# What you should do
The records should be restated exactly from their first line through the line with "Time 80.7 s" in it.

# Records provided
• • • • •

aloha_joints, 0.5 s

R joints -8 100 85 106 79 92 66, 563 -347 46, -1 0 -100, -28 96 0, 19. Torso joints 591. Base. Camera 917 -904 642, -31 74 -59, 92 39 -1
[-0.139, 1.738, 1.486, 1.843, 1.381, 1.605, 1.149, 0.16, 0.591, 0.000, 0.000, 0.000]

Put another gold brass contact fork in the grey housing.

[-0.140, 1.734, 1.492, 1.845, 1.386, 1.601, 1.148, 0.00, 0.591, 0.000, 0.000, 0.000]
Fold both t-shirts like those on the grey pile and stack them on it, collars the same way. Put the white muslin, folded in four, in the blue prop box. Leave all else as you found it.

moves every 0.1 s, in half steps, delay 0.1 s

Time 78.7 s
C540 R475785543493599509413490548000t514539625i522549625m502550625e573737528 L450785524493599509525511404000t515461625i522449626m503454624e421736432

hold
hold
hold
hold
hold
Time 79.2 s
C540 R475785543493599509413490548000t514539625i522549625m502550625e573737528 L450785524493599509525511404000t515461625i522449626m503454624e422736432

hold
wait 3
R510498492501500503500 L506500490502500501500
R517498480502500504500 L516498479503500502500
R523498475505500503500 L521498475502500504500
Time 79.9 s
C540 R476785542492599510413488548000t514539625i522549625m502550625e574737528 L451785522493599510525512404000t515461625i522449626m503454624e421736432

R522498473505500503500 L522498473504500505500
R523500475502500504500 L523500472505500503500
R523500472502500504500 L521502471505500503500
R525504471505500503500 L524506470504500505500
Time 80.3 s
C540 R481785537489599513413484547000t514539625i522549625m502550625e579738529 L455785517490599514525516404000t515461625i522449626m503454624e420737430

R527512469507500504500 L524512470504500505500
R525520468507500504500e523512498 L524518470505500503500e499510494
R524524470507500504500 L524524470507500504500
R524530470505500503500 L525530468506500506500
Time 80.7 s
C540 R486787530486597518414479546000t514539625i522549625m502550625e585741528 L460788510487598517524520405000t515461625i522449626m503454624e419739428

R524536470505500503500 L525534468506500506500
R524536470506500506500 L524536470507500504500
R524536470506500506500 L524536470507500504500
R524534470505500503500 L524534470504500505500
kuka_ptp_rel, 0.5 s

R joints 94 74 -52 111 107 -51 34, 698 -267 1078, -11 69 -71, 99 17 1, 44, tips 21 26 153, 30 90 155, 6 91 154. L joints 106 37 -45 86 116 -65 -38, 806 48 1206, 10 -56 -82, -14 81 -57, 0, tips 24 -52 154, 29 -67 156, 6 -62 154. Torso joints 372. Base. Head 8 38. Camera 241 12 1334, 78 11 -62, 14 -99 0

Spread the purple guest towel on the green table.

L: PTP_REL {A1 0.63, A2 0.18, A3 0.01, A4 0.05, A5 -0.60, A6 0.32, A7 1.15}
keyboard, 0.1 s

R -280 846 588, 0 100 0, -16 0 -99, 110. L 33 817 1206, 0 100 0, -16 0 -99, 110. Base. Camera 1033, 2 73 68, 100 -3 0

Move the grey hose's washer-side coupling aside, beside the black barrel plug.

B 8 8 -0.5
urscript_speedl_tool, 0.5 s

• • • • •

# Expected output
aloha_joints, 0.5 s

R joints -8 100 85 106 79 92 66, 563 -347 46, -1 0 -100, -28 96 0, 19. Torso joints 591. Base. Camera 917 -904 642, -31 74 -59, 92 39 -1
[-0.139, 1.738, 1.486, 1.843, 1.381, 1.605, 1.149, 0.16, 0.591, 0.000, 0.000, 0.000]

Put another gold brass contact fork in the grey housing.

[-0.140, 1.734, 1.492, 1.845, 1.386, 1.601, 1.148, 0.00, 0.591, 0.000, 0.000, 0.000]
Fold both t-shirts like those on the grey pile and stack them on it, collars the same way. Put the white muslin, folded in four, in the blue prop box. Leave all else as you found it.

moves every 0.1 s, in half steps, delay 0.1 s

Time 78.7 s
C540 R475785543493599509413490548000t514539625i522549625m502550625e573737528 L450785524493599509525511404000t515461625i522449626m503454624e421736432

hold
hold
hold
hold
hold
Time 79.2 s
C540 R475785543493599509413490548000t514539625i522549625m502550625e573737528 L450785524493599509525511404000t515461625i522449626m503454624e422736432

hold
wait 3
R510498492501500503500 L506500490502500501500
R517498480502500504500 L516498479503500502500
R523498475505500503500 L521498475502500504500
Time 79.9 s
C540 R476785542492599510413488548000t514539625i522549625m502550625e574737528 L451785522493599510525512404000t515461625i522449626m503454624e421736432

R522498473505500503500 L522498473504500505500
R523500475502500504500 L523500472505500503500
R523500472502500504500 L521502471505500503500
R525504471505500503500 L524506470504500505500
Time 80.3 s
C540 R481785537489599513413484547000t514539625i522549625m502550625e579738529 L455785517490599514525516404000t515461625i522449626m503454624e420737430

R527512469507500504500 L524512470504500505500
R525520468507500504500e523512498 L524518470505500503500e499510494
R524524470507500504500 L524524470507500504500
R524530470505500503500 L525530468506500506500
Time 80.7 s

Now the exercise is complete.